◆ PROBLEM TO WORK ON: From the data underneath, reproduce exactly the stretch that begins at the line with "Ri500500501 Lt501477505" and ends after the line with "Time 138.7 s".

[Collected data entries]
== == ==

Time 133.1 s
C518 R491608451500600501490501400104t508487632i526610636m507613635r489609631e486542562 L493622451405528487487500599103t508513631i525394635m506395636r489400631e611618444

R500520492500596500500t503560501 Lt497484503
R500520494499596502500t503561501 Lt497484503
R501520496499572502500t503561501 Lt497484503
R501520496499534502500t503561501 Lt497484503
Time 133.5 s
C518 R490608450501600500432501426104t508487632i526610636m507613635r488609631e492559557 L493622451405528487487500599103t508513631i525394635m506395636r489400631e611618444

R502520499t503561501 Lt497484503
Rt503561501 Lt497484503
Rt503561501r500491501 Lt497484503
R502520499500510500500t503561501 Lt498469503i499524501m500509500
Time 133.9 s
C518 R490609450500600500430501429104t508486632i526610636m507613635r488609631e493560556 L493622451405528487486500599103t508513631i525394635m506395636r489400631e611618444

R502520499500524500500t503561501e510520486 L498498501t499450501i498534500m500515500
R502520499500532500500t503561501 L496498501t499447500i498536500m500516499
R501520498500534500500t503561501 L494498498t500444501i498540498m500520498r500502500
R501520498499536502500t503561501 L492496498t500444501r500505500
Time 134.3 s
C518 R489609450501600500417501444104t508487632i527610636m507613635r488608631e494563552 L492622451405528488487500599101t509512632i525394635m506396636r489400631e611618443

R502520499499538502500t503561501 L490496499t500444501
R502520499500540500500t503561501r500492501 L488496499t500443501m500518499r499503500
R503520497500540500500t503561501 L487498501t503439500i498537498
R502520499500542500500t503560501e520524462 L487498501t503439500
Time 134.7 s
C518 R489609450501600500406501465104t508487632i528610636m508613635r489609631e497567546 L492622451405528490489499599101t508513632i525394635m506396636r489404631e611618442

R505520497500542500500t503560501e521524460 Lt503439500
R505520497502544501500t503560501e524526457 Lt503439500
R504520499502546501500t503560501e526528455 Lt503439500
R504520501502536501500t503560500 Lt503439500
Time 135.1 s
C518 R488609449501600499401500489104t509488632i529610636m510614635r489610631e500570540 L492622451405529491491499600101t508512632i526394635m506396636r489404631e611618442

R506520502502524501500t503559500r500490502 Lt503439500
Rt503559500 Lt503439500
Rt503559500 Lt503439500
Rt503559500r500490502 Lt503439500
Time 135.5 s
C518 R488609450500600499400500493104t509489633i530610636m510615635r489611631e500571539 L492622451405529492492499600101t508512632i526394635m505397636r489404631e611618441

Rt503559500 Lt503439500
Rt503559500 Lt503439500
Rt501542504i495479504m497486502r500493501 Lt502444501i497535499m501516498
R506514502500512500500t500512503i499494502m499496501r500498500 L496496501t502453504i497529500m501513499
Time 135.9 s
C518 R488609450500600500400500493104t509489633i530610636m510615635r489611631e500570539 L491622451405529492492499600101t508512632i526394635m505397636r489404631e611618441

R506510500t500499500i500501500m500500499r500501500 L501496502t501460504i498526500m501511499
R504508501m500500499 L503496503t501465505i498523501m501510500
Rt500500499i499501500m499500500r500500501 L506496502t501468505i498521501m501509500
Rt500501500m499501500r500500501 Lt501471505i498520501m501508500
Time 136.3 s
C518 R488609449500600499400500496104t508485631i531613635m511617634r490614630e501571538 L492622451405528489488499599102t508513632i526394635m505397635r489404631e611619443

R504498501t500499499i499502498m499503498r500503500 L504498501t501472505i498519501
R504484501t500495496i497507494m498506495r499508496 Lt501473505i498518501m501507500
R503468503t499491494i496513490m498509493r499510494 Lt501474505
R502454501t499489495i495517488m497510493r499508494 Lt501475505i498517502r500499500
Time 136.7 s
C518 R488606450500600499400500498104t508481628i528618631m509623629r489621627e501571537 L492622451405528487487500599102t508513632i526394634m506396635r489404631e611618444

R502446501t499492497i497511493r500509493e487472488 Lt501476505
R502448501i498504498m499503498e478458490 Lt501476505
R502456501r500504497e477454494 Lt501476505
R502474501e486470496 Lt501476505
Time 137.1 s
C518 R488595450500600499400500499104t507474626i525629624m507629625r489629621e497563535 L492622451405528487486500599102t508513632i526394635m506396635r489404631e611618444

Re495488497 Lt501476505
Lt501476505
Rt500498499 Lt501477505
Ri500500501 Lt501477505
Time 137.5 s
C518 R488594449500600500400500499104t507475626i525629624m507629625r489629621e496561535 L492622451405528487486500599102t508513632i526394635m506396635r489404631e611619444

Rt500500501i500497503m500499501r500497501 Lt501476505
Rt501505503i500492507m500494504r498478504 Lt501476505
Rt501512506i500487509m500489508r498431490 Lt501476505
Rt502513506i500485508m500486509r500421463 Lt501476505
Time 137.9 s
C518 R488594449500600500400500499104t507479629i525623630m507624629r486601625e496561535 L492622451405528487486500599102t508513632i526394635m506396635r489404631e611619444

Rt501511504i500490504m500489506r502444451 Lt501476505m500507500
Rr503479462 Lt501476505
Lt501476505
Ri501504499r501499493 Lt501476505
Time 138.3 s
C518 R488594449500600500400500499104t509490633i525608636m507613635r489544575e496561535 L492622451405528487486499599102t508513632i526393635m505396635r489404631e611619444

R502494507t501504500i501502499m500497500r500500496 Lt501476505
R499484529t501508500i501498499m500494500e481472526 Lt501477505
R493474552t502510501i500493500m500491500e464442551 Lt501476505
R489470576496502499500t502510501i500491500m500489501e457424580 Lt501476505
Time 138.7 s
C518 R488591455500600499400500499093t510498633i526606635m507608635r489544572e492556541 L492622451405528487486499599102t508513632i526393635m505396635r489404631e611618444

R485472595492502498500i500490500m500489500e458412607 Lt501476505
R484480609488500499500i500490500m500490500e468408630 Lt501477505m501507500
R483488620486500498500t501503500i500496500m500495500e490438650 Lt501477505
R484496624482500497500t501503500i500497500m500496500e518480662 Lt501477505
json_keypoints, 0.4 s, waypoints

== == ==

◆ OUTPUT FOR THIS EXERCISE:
Ri500500501 Lt501477505
Time 137.5 s
C518 R488594449500600500400500499104t507475626i525629624m507629625r489629621e496561535 L492622451405528487486500599102t508513632i526394635m506396635r489404631e611619444

Rt500500501i500497503m500499501r500497501 Lt501476505
Rt501505503i500492507m500494504r498478504 Lt501476505
Rt501512506i500487509m500489508r498431490 Lt501476505
Rt502513506i500485508m500486509r500421463 Lt501476505
Time 137.9 s
C518 R488594449500600500400500499104t507479629i525623630m507624629r486601625e496561535 L492622451405528487486500599102t508513632i526394635m506396635r489404631e611619444

Rt501511504i500490504m500489506r502444451 Lt501476505m500507500
Rr503479462 Lt501476505
Lt501476505
Ri501504499r501499493 Lt501476505
Time 138.3 s
C518 R488594449500600500400500499104t509490633i525608636m507613635r489544575e496561535 L492622451405528487486499599102t508513632i526393635m505396635r489404631e611619444

R502494507t501504500i501502499m500497500r500500496 Lt501476505
R499484529t501508500i501498499m500494500e481472526 Lt501477505
R493474552t502510501i500493500m500491500e464442551 Lt501476505
R489470576496502499500t502510501i500491500m500489501e457424580 Lt501476505
Time 138.7 s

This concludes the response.